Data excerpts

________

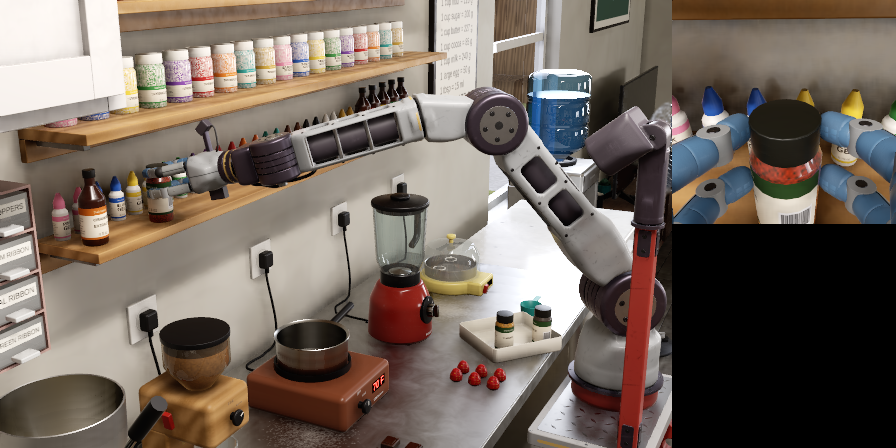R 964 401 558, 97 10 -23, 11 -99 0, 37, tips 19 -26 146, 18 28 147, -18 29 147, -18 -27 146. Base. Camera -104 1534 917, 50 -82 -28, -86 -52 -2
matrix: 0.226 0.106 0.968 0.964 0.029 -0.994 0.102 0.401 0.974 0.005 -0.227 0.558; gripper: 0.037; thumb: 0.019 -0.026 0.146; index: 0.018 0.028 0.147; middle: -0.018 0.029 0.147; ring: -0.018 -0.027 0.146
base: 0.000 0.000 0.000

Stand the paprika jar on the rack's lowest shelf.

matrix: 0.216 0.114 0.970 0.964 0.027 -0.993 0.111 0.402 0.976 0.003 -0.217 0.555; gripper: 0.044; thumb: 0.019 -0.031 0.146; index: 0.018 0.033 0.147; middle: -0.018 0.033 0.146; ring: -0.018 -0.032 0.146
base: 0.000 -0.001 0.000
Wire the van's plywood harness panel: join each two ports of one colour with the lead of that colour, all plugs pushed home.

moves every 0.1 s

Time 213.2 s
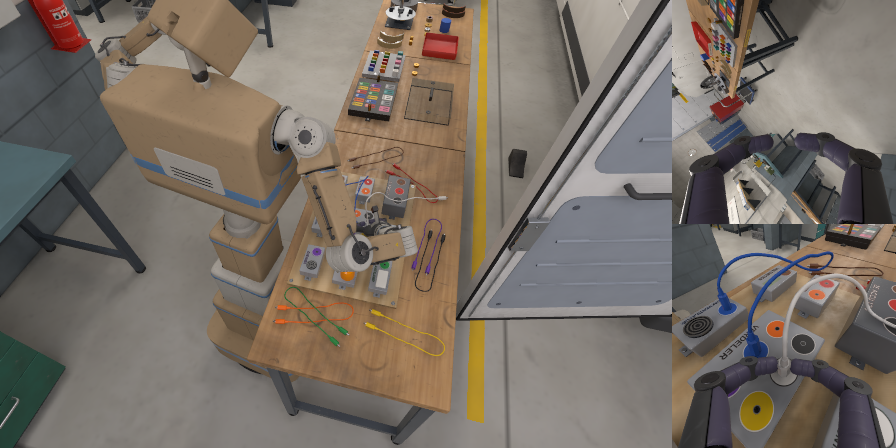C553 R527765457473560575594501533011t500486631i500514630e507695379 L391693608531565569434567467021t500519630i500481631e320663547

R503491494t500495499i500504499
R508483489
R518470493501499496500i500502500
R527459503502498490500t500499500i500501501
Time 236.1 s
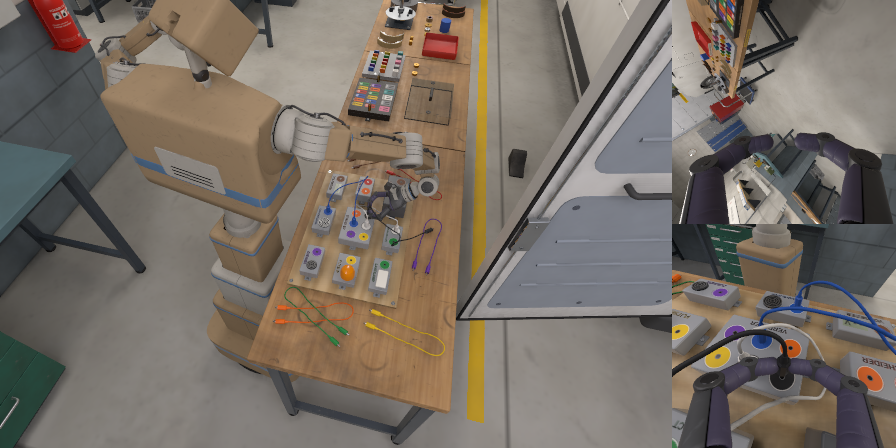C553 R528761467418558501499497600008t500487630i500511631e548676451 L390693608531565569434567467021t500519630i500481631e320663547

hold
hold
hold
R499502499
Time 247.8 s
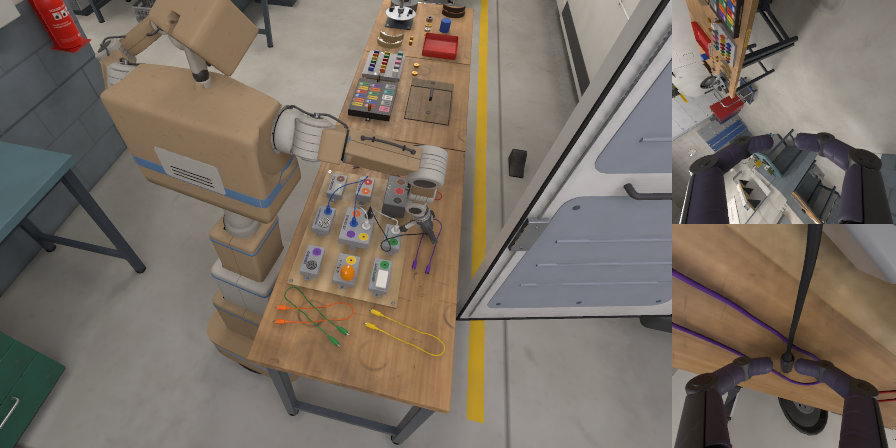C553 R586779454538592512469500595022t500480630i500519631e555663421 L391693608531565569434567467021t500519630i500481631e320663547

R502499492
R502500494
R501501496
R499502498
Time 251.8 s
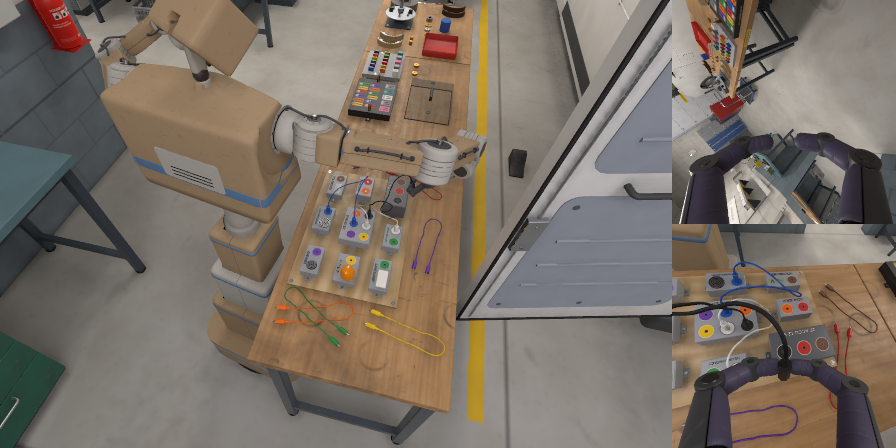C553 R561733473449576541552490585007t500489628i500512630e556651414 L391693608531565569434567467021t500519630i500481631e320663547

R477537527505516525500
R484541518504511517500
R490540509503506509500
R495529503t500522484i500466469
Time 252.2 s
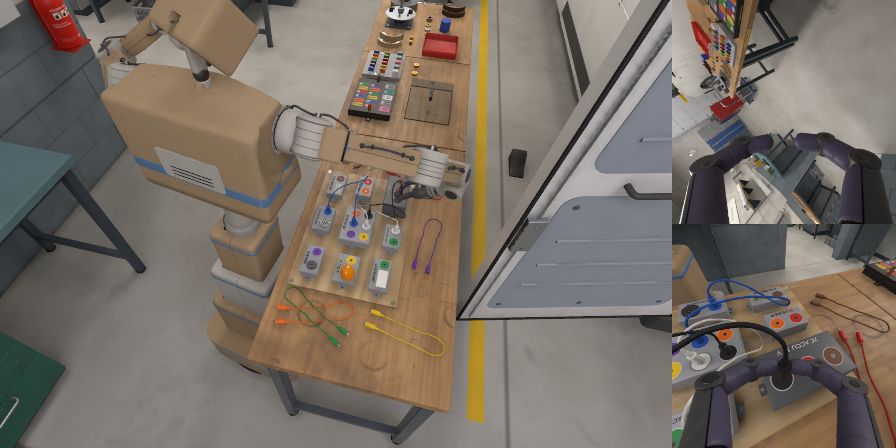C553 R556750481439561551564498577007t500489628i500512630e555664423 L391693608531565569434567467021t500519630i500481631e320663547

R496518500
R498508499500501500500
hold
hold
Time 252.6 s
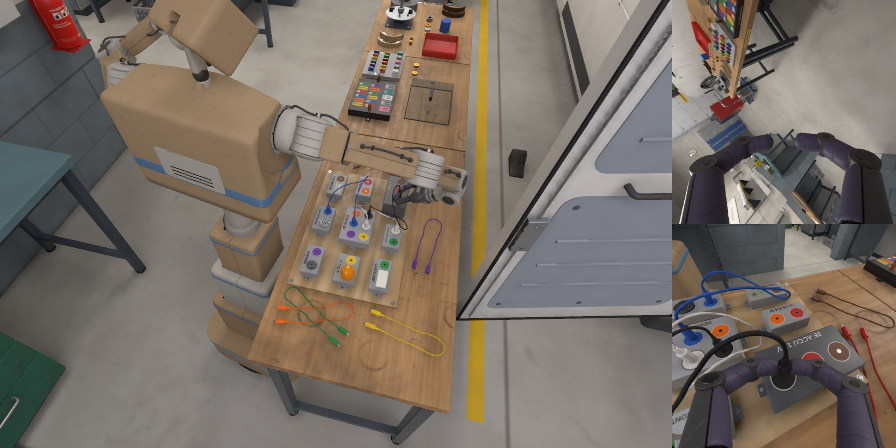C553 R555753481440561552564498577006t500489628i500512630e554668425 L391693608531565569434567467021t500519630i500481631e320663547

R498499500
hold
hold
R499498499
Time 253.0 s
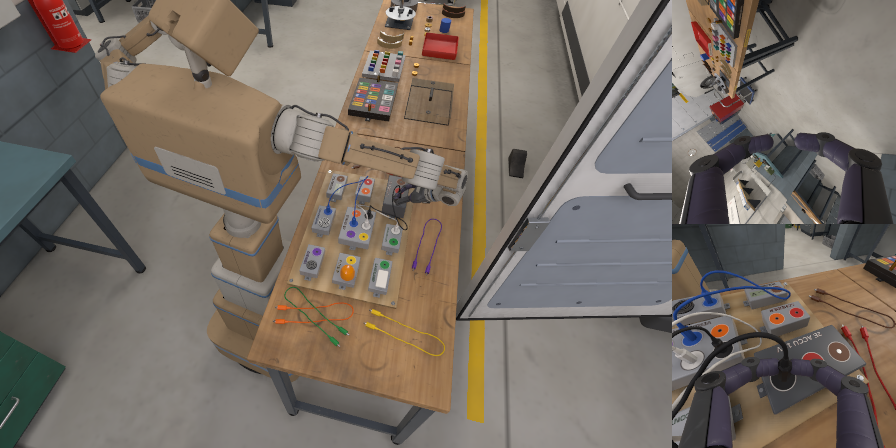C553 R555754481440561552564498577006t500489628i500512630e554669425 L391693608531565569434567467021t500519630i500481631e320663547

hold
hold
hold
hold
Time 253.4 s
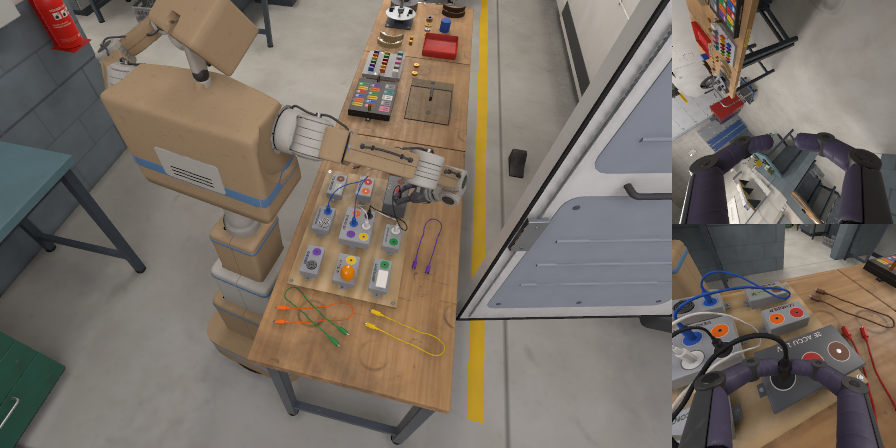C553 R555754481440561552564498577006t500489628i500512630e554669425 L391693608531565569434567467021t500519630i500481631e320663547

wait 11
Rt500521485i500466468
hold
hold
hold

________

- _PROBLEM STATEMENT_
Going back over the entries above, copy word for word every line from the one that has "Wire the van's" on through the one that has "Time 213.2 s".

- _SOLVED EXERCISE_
Wire the van's plywood harness panel: join each two ports of one colour with the lead of that colour, all plugs pushed home.

moves every 0.1 s

Time 213.2 s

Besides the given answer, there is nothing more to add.